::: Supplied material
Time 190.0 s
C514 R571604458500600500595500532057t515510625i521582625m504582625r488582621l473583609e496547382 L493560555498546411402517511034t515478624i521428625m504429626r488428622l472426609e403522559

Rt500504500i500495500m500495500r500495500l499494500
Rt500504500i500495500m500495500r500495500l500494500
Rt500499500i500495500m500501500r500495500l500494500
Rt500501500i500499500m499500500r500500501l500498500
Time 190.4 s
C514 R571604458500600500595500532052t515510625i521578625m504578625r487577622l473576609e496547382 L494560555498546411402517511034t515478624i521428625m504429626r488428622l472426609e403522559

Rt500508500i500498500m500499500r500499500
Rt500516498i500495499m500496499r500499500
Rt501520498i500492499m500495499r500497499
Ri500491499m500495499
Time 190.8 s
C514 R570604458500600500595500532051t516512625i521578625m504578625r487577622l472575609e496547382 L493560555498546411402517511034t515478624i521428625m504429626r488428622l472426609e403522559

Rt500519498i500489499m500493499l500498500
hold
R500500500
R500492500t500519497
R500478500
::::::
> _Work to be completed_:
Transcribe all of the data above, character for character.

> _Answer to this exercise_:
Time 190.0 s
C514 R571604458500600500595500532057t515510625i521582625m504582625r488582621l473583609e496547382 L493560555498546411402517511034t515478624i521428625m504429626r488428622l472426609e403522559

Rt500504500i500495500m500495500r500495500l499494500
Rt500504500i500495500m500495500r500495500l500494500
Rt500499500i500495500m500501500r500495500l500494500
Rt500501500i500499500m499500500r500500501l500498500
Time 190.4 s
C514 R571604458500600500595500532052t515510625i521578625m504578625r487577622l473576609e496547382 L494560555498546411402517511034t515478624i521428625m504429626r488428622l472426609e403522559

Rt500508500i500498500m500499500r500499500
Rt500516498i500495499m500496499r500499500
Rt501520498i500492499m500495499r500497499
Ri500491499m500495499
Time 190.8 s
C514 R570604458500600500595500532051t516512625i521578625m504578625r487577622l472575609e496547382 L493560555498546411402517511034t515478624i521428625m504429626r488428622l472426609e403522559

Rt500519498i500489499m500493499l500498500
hold
R500500500
R500492500t500519497
R500478500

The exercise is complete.